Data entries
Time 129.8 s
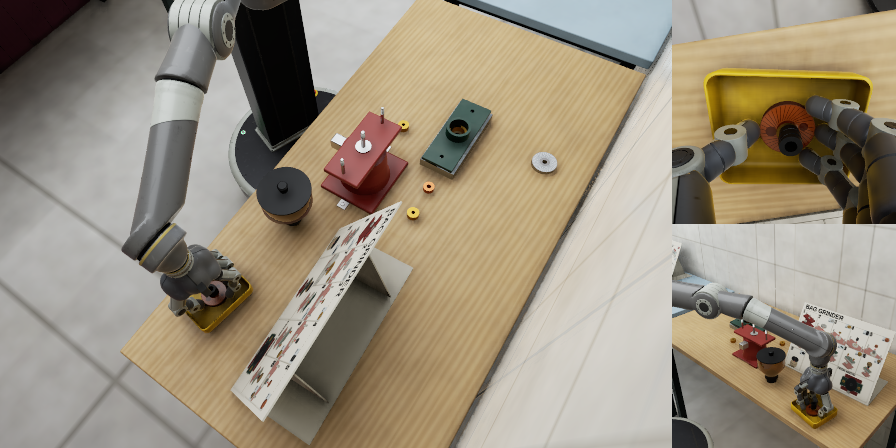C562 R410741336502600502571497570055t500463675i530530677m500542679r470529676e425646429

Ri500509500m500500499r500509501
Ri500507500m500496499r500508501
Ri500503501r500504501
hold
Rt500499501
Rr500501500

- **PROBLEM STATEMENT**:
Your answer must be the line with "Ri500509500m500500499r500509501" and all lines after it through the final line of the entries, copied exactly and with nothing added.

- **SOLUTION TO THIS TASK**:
Ri500509500m500500499r500509501
Ri500507500m500496499r500508501
Ri500503501r500504501
hold
Rt500499501
Rr500501500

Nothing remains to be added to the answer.